Larry Behrens, a former spokesman for Gov. Susana Martinez as well as a spokesman for House Republicans, now works for Power the Future. No, that’s not some old Public Enemy album. It’s a Washington, D.C.-based organization that bills itself as “the voice of energy workers pushing back on radical green groups and the ideologues who fund them.”

Power the Future doesn’t like New Mexico’s new Energy Transition Act. Thus, a few weeks ago, Behrens filed a public records request with the Legislative Council Service asking for various emails and other communications to and from Sen. Jacob Candelaria, D-Albuquerque, related to the energy legislation.

I don’t know exactly what Behrens wanted to do with these emails. Typically, advocacy groups of any political stripe make such requests to make the other side look bad. It’s a routine occurrence and nothing to be shocked at. Sometimes, I suppose it’s possible they’re looking for potential weaknesses in the bill. And if I want to put on my goody two-shoes, maybe he only wanted to learn more about the legislative process. (Yeah, that’s the ticket!)

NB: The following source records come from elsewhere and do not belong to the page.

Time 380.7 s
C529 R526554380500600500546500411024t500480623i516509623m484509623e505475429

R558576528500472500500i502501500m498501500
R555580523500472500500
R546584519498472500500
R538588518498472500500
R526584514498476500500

But the truth is, it’s nobody’s business what he wanted to do with the emails. State law gives us all the right to inspect most records from public agencies — advocacy groups, lawyers, political parties, energy workers and their “voices,” radical green groups, reporters, everyone. State agencies have to let citizens look at their records.

Except one.

In mid-September, Behrens received a reply from Raul Burciaga, director of the Legislative Council Service. He said his agency found about 376 emails responsive to Behrens’ request. However, Burciaga told him that all but four of those were “confidential and privileged.”

Before we get mad at Burciaga, he can honestly say he’s just doing his job.

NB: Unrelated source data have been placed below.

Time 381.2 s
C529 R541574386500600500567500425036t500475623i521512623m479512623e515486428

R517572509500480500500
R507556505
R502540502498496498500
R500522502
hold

The main culprit was a rule passed by the Legislature near the end of the 2013 session.

At the time, there were still reverberations from the disclosure that Behrens’ old boss, Martinez, and her staff routinely communicated via private email. That set off calls for more transparency — including the Legislature.

Though plenty of lawmakers expressed shock and anger over the executive branch trying to keep its communications off government servers, few in the House or Senate supported a call by both the Republican governor and Attorney General Gary King, a Democrat who would run against Martinez in 2014.

And in fact, in a proud display of widespread bipartisan cooperation, both chambers joined hands and voted overwhelmingly for a new rule that would codify the exact opposite of transparency.

In the Senate, only one member, Sen. Pete Campos, D-Las Vegas, voted against the information clampdown.

In the House, it passed 48-16. Among the 16 in opposition, eight were Republicans and eight were Dems, including Rep. Brian Egolf, D-Santa Fe, who now is speaker of the House.

Jon Boller, a Legislative Council Service lawyer, explained the rule to me in an email last week.

The 2013 rule, he said, “addresses how all legislative agencies should handle [Inspection of Public Records Act] requests, and maintain confidentiality for any requests for service made to those agencies. Thus, information related to drafting or amending a bill would be confidential, while any bill, substitute or amendment introduced in committee or on the floor would be a public record subject to disclosure.”

Of the 376 emails the Legislative Council Service withheld from Behrens, 346 were communications between the energy bill’s sponsor, Candelaria, and Julia Barnes, a policy analyst for Egolf.

I sincerely doubt there’s anything sinister in any of the “confidential and privileged” emails. But because they haven’t been released, we’ll never really know.

But besides the 2013 rule, the other reason given in Behrens’ rejection letter for keeping those emails secret was the “privileges and immunities” clause of the state constitution.

“In short, legislative privilege protects lawmakers from being compelled to provide testimony or produce documents related to their official legislative actions,” Boller wrote. “Courts have also recognized that the privilege extends beyond speeches and debate on the floor of the chamber to other acts that relate to an integral part of the deliberative and communicative process of legislating, such as information gathering, conducting investigations and publishing reports.”

I’m not a lawyer, but this seems like a big stretch of the original intent.

For one thing, one section of the clause never has been enforced. “And [legislators] shall not be questioned in any other place for any speech or debate or for any vote cast in either house.”

If taken literally, then I and every other Capitol reporter violates the constitution virtually every day during a session. It’s our job to question these guys.

Maybe I shouldn’t have pointed that out.